The factory planner takes information from the Planning Executive and works on them in the factory, such as scheduling and sequencing work lines with delivery dates; working closely with the production department at the factory; liaising with fabric suppliers for procurement of fabric. The planner does the detailed planning of work for each line as per the customer information supplied; purchasing of fabric and trimmings; loading the cutting room in time; production control, that is, to ensure that quantities ordered match with the cut quantities.

Before a garment can go onto the production line, there is a huge amount of pre-production activity that must take place. Sometimes it is done as specified by the customer or on a general basis. Activities are allocated to individuals who can cross-examine them before sending them to the sewing floor, for example, label information, wearer trials, quality seals, and fabric approval. By doing this it becomes easy for the planning department to track where the product is on the planning board and where it needs to be pushed forward or backward, and hence maintain a critical path to attain the target. If by any case the production is delayed by some weeks or days, the problem is highlighted on the planning board. So the PE must postpone the start date and try to expedite the pre-production process.

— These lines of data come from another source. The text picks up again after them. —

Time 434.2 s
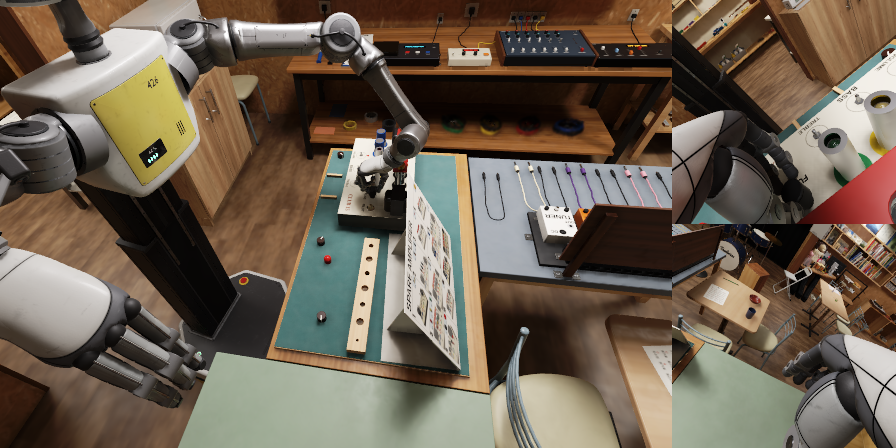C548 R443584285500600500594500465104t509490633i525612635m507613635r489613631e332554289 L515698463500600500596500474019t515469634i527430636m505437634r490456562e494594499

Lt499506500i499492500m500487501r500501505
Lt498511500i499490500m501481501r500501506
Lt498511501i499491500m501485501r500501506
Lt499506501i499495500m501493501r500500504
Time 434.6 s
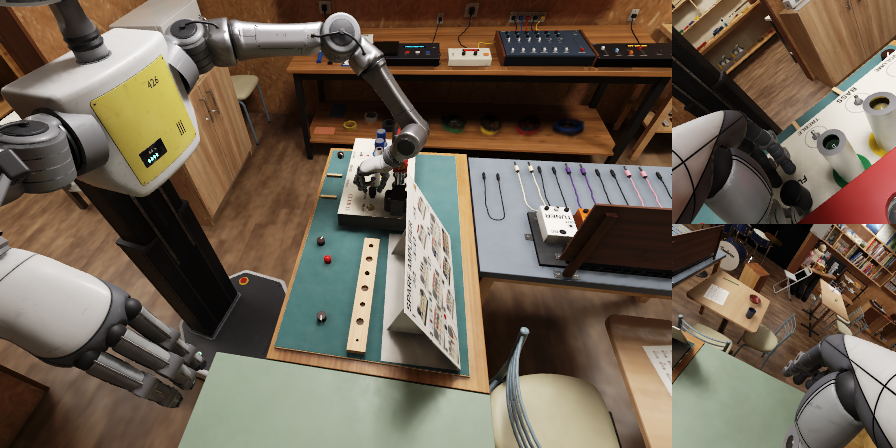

Therefore, only the fittest and leanest organizations survive in the race for manufacturing quality apparel in the desired time by working efficiently, cost-effectively, responsively, and flexibly.

Production Control in Apparel Industry:
Production control is the process of planning production in advance of operations, establishing the exact way of each individual item part or assembly, setting, starting, and finishing for each important item, assembly or the finishing production, and releasing the necessary orders as well as initiating the necessary follow-up so that the production may run according to the original or revised schedule.

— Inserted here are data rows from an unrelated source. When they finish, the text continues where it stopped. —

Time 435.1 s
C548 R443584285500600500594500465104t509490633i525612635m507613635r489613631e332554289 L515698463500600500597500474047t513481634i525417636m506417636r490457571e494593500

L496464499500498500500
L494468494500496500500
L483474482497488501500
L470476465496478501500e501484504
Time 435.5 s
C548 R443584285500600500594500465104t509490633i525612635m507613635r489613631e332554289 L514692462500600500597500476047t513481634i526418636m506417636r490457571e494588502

Areas of Production Control:

Despatching:
Dispatching is an important step as it translates production plans into production. Dispatching involves issue of production orders for starting the operations. Conformation is given for:
  • Moving of materials from process to process.
  • Assigning of work to machines.
  • Issuing of tools to production departments.
  • Issuing of job orders.
  • Recording of time taken.
  • Ensuring necessary changes.
  • Having proper liaison with routing
Follow-up or expediting:
Follow up or expediting is that branch of production control procedure which regulates the progress of materials and part through the production process. It is done to check if there are any bottlenecks in the flow of work and to ensure that the production operations are occurring in accordance with plans. It spots delays or deviations from the production plans. It also helps to reveal defects in routing and scheduling, under loading or overloading of work, etc. All remedial measures are taken to ensure that the work is completed by the planned date.

Inspection:
To ensure the quality of goods inspection is also very important. The purpose of inspection is to see whether the products manufactured are of requisite quality or not. It is carried on at various levels of production process so that pre-determined standards of quality are achieved. Inspection is undertaken both of products and inputs.

Corrective measures:
Corrective measures may involve any of those activities of adjusting the route, rescheduling of work, repairs and maintenance of machinery or equipment, and control over inventories. Alternative methods are suggested to handle peak loads.

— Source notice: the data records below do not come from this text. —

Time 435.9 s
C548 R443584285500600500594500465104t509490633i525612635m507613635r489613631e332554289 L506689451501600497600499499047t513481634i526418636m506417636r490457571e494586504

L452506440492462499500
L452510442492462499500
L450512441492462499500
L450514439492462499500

Importance of Production Planning and Control in Apparel Industry:
Production planning and control is important for the following reasons –

A. For Increasing Production: Main purpose of production planning is to arrange inputs. Production control programme minimizes idleness of men and machines. It thus helps in raising industrial output.

B. For coordinating plant activity: In planning production is carried out in a number of processes and thus activities are synchronized for smooth working.